Despite the reasons to doubt the theory, I’m leaning towards believing it:

  1. It simply makes sense.  It’s the only solution I’ve heard that is arguably fair to everyone without being overly generous.
  2. Every category mapping approach that I can think of has a huge potential exploit: It would probably be possible to buy a top tier package now, and then downgrade it to a bottom tier package in September in order to get a huge number of points back.  This probably wouldn’t sit well with Marriott.
  3. It explains why my Marriott contact hinted to me that people would be better off attaching their certificates now (see: Banking travel certificates for future luxury).  If the above theory is true, then your best bet is to book your actual stay before 8/18, unless you’re planning to stay in a category 1-4 hotel.  The reason is that the price to upgrade post 8/18 will be much higher than the price to upgrade today.

If it’s true, then…

If the theory is true, then those who only buy the travel packages for the miles will come out even regardless of what category package they buy.  In that case, though, they may be able to buy more packages now by downgrading existing ones to category 1-5.

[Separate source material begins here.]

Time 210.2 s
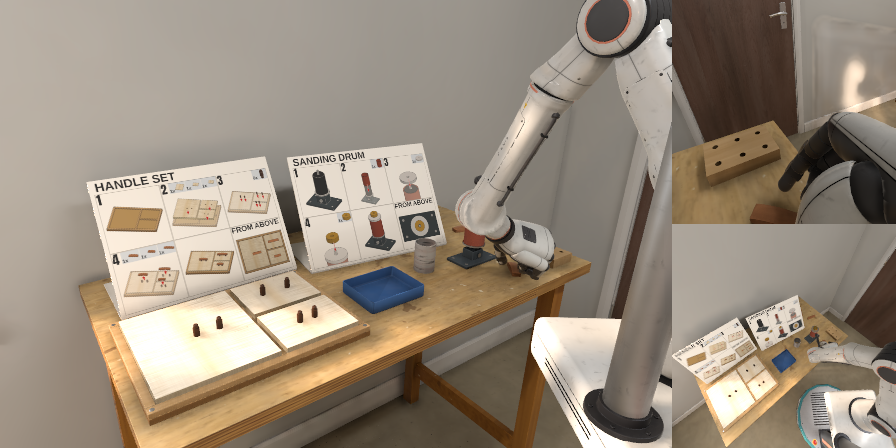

Similarly, for those who are looking forward to using their certificates at new category 1-4 hotels (Marriott or Starwood), they’ll come out even.

Those wanting to book a higher level Marriott property (one that currently costs more than 25K per night) should book them now.  Unless the hotel is dropping way down in price, it will cost more in the future.

For those wanting to book a higher level Starwood property, you could book a higher level travel package now and hope that the theory presented above is wrong.  You won’t lose much through that gamble since you’ll still get valuable airline miles at a competitive rate that won’t be available to you after this Friday.